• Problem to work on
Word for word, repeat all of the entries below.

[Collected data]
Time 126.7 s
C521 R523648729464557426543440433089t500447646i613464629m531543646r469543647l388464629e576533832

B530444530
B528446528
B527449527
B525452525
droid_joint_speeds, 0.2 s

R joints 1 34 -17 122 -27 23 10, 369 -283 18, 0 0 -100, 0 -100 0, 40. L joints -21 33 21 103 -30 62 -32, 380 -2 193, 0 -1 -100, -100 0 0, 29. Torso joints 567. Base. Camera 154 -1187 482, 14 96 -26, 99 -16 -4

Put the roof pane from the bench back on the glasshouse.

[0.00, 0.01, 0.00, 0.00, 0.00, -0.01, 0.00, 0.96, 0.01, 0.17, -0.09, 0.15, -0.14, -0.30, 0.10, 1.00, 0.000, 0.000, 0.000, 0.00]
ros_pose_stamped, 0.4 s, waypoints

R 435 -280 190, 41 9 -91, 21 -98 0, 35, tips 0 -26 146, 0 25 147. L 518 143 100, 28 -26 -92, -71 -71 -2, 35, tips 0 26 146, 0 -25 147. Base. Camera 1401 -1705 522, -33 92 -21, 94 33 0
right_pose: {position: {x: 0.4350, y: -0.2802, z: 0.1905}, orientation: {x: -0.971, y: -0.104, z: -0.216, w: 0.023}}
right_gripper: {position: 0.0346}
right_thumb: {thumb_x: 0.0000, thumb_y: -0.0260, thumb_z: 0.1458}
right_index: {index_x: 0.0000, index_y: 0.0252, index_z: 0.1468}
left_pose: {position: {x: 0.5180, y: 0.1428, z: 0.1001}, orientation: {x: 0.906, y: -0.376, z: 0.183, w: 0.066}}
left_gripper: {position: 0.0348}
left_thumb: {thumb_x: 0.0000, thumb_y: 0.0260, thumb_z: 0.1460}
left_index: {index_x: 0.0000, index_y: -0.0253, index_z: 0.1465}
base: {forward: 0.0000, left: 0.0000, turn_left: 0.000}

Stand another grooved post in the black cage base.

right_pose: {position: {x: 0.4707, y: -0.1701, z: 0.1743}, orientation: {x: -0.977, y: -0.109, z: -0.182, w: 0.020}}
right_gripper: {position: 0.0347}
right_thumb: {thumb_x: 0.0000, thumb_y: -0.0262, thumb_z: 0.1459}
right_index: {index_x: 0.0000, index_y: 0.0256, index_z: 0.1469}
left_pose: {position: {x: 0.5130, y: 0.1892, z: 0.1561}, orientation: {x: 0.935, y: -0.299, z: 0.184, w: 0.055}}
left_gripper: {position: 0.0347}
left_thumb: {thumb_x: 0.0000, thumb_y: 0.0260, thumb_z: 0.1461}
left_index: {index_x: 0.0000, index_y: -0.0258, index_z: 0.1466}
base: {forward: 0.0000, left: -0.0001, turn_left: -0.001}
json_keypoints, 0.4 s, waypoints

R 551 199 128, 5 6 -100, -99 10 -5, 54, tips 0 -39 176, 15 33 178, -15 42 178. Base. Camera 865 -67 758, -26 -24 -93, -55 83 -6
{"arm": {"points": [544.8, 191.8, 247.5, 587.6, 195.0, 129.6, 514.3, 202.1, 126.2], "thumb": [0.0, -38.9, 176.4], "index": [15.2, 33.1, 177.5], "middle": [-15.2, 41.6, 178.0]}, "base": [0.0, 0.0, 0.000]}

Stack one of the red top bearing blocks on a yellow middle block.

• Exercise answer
Time 126.7 s
C521 R523648729464557426543440433089t500447646i613464629m531543646r469543647l388464629e576533832

B530444530
B528446528
B527449527
B525452525
droid_joint_speeds, 0.2 s

R joints 1 34 -17 122 -27 23 10, 369 -283 18, 0 0 -100, 0 -100 0, 40. L joints -21 33 21 103 -30 62 -32, 380 -2 193, 0 -1 -100, -100 0 0, 29. Torso joints 567. Base. Camera 154 -1187 482, 14 96 -26, 99 -16 -4

Put the roof pane from the bench back on the glasshouse.

[0.00, 0.01, 0.00, 0.00, 0.00, -0.01, 0.00, 0.96, 0.01, 0.17, -0.09, 0.15, -0.14, -0.30, 0.10, 1.00, 0.000, 0.000, 0.000, 0.00]
ros_pose_stamped, 0.4 s, waypoints

R 435 -280 190, 41 9 -91, 21 -98 0, 35, tips 0 -26 146, 0 25 147. L 518 143 100, 28 -26 -92, -71 -71 -2, 35, tips 0 26 146, 0 -25 147. Base. Camera 1401 -1705 522, -33 92 -21, 94 33 0
right_pose: {position: {x: 0.4350, y: -0.2802, z: 0.1905}, orientation: {x: -0.971, y: -0.104, z: -0.216, w: 0.023}}
right_gripper: {position: 0.0346}
right_thumb: {thumb_x: 0.0000, thumb_y: -0.0260, thumb_z: 0.1458}
right_index: {index_x: 0.0000, index_y: 0.0252, index_z: 0.1468}
left_pose: {position: {x: 0.5180, y: 0.1428, z: 0.1001}, orientation: {x: 0.906, y: -0.376, z: 0.183, w: 0.066}}
left_gripper: {position: 0.0348}
left_thumb: {thumb_x: 0.0000, thumb_y: 0.0260, thumb_z: 0.1460}
left_index: {index_x: 0.0000, index_y: -0.0253, index_z: 0.1465}
base: {forward: 0.0000, left: 0.0000, turn_left: 0.000}

Stand another grooved post in the black cage base.

right_pose: {position: {x: 0.4707, y: -0.1701, z: 0.1743}, orientation: {x: -0.977, y: -0.109, z: -0.182, w: 0.020}}
right_gripper: {position: 0.0347}
right_thumb: {thumb_x: 0.0000, thumb_y: -0.0262, thumb_z: 0.1459}
right_index: {index_x: 0.0000, index_y: 0.0256, index_z: 0.1469}
left_pose: {position: {x: 0.5130, y: 0.1892, z: 0.1561}, orientation: {x: 0.935, y: -0.299, z: 0.184, w: 0.055}}
left_gripper: {position: 0.0347}
left_thumb: {thumb_x: 0.0000, thumb_y: 0.0260, thumb_z: 0.1461}
left_index: {index_x: 0.0000, index_y: -0.0258, index_z: 0.1466}
base: {forward: 0.0000, left: -0.0001, turn_left: -0.001}
json_keypoints, 0.4 s, waypoints

R 551 199 128, 5 6 -100, -99 10 -5, 54, tips 0 -39 176, 15 33 178, -15 42 178. Base. Camera 865 -67 758, -26 -24 -93, -55 83 -6
{"arm": {"points": [544.8, 191.8, 247.5, 587.6, 195.0, 129.6, 514.3, 202.1, 126.2], "thumb": [0.0, -38.9, 176.4], "index": [15.2, 33.1, 177.5], "middle": [-15.2, 41.6, 178.0]}, "base": [0.0, 0.0, 0.000]}

Stack one of the red top bearing blocks on a yellow middle block.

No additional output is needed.